Please include the output of this command if opening an GitHub issue.

## Metrics

- measurement: `nvidia_smi`
  - tags
    - `name` (type of GPU e.g. `GeForce GTX 1070 Ti`)
    - `compute_mode` (The compute mode of the GPU e.g. `Default`)
    - `index` (Port index where the GPU is connected to the motherboard e.g. `1`)
    - `pstate` (Overclocking state for the GPU e.g. `P0`)
    - `uuid` (A unique identifier for the GPU e.g. `GPU-f9ba66fc-a7f5-94c5-da19-019ef2f9c665`)
  - fields
    - `fan_speed` (integer, percentage)
    - `fbc_stats_session_count` (integer)
    - `fbc_stats_average_fps` (integer)
    - `fbc_stats_average_latency` (integer)
    - `memory_free` (integer, MiB)
    - `memory_used` (integer, MiB)
    - `memory_total` (integer, MiB)
    - `memory_reserved` (integer, MiB)
    - `retired_pages_multiple_single_bit` (integer)
    - `retired_pages_double_bit` (integer)
    - `retired_pages_blacklist` (string)
    - `retired_pages_pending` (string)
    - `remapped_rows_correctable` (int)
    - `remapped_rows_uncorrectable` (int)

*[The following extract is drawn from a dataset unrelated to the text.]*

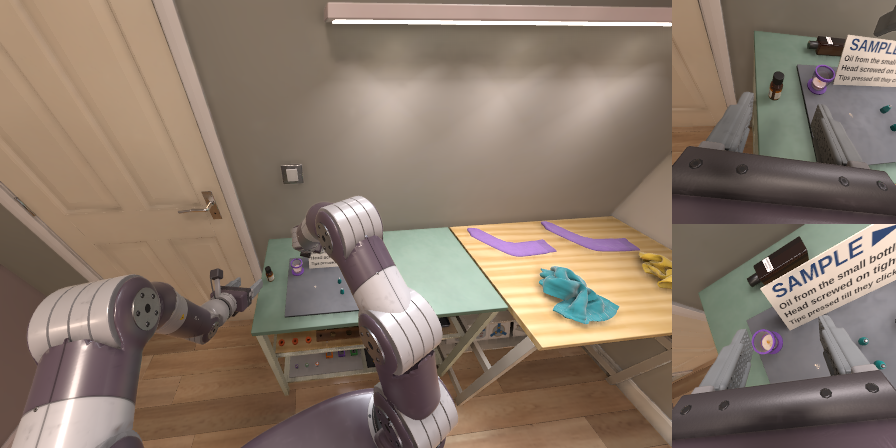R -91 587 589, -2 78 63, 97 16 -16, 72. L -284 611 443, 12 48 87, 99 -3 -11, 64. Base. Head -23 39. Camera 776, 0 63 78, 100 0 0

    - `remapped_rows_pending` (string)
    - `remapped_rows_pending` (string)
    - `remapped_rows_failure` (string)
    - `power_draw` (float, W)
    - `temperature_gpu` (integer, degrees C)
    - `utilization_gpu` (integer, percentage)

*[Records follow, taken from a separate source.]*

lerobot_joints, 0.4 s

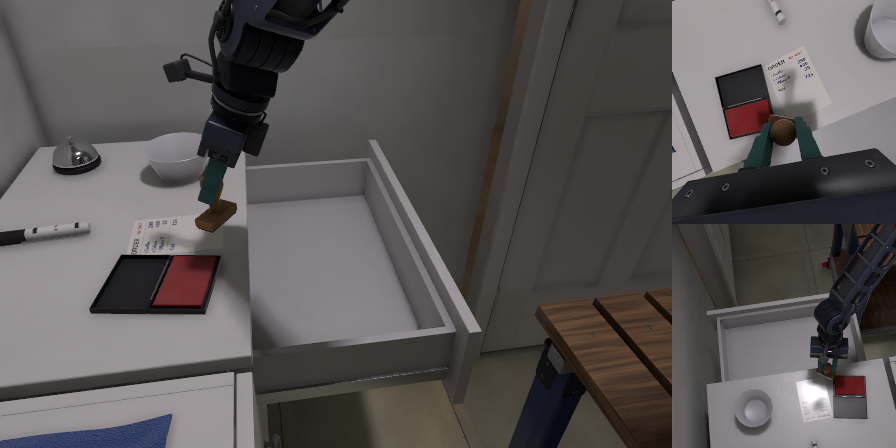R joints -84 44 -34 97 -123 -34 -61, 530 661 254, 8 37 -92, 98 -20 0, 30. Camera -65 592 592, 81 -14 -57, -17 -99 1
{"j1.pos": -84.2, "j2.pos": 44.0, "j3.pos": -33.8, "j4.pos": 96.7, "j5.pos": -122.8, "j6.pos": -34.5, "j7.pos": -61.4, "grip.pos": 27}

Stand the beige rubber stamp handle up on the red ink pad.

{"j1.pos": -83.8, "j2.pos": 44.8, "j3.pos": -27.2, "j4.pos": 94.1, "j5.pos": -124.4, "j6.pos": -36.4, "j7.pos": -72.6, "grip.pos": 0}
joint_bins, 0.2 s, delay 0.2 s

    - `utilization_memory` (integer, percentage)
    - `utilization_encoder` (integer, percentage)
    - `utilization_decoder` (integer, percentage)
    - `pcie_link_gen_current` (integer)
    - `pcie_link_width_current` (integer)
    - `encoder_stats_session_count` (integer)
    - `encoder_stats_average_fps` (integer)
    - `encoder_stats_average_latency` (integer)
    - `clocks_current_graphics` (integer, MHz)
    - `clocks_current_sm` (integer, MHz)
    - `clocks_current_memory` (integer, MHz)
    - `clocks_current_video` (integer, MHz)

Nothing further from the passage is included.